A nie mówiłam? Napój energetyczny Turbogrosik wykończył Grosika, chipsy Lay's Błaszczykowskiego, a parówki Nawałkę. Trzeba było jeść zdrowo - napisała Bosacka.
A Krychowiak nie reklamuje śmieciowego jedzenia, więc strzela! Brawo panie Grzegorzu! - dodała potem, nawiązując do honorowej bramki Grzegorza Krychowiaka w ostatnich minutach meczu.
To nie pierwszy raz, kiedy Katarzyna Bosacka zabiera głos w sprawie reklam z udziałem polskich piłkarzy. Promotorka zdrowego jedzenia otwarcie skrytykowała Roberta Lewandowskiego za udział w kampanii Coca-Coli.
Jest pan sportowcem uwielbianym przez miliony Polaków, także tych najmłodszych (...) a reklamuje pan napój gazowany z kofeiną, ten najbardziej znany na świecie, ten, który jest jedną z przyczyn otyłości.
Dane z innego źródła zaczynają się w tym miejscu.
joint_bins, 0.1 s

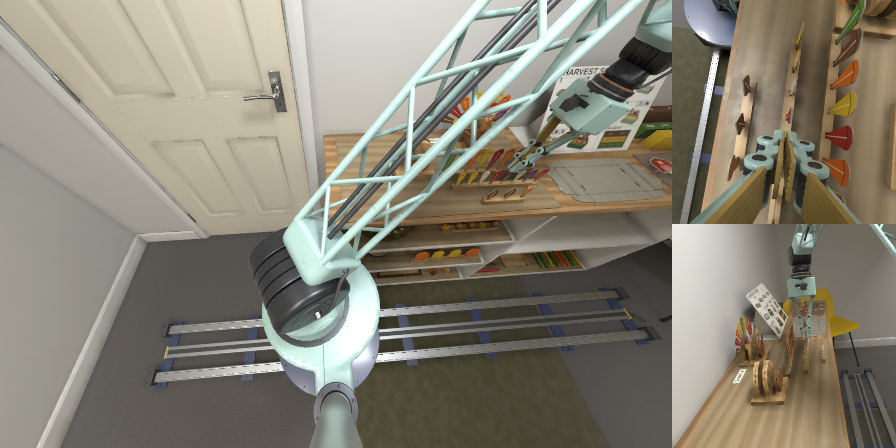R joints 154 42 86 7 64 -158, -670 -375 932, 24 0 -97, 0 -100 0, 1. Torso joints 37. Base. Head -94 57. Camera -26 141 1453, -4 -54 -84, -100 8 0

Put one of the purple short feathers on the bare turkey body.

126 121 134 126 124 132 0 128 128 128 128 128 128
Szkoda, że kasa jest jednak najważniejsza - grzmiała w poście z 2017 roku.
Wprawdzie teraz tłumaczy, że jej słowa, należy potraktować z przymrożeniem oka, ale część kibiców uznała je za niepotrzebną szpilę w Kamila Grosickiego czy Kubę Błaszczykowskiego.
Pani Kasiu... A co ma piernik do wiatraka? Mimo dużej sympatii, uważam, że ten komentarz jest trochę nieudany - czytamy pod nowym wpisem telewizyjnej gwiazdy.
Pierwszy mecz na mundialu 2018 Polska przegrała m.in. za sprawą samobója. Piłkę do naszej bramki pechowo wbił Thiago Cionek. To pierwszy polski samobój w historii mistrzostw świata. Ostatecznie przegraliśmy 1:2, co w podobnym tonie jak Bosacka skomentował też brat Grzegorza Krychowiaka.
Polski skład na mundialowe boisko drugi raz wyjdzie już w niedzielę. O 20.00 zmierzymy się z zespołem z Kolumbii. Kolejne piłkarskie starcie asy Nawałki rozegrają potem w czwartek. O 16.00 spotkamy się wtedy z Japonią.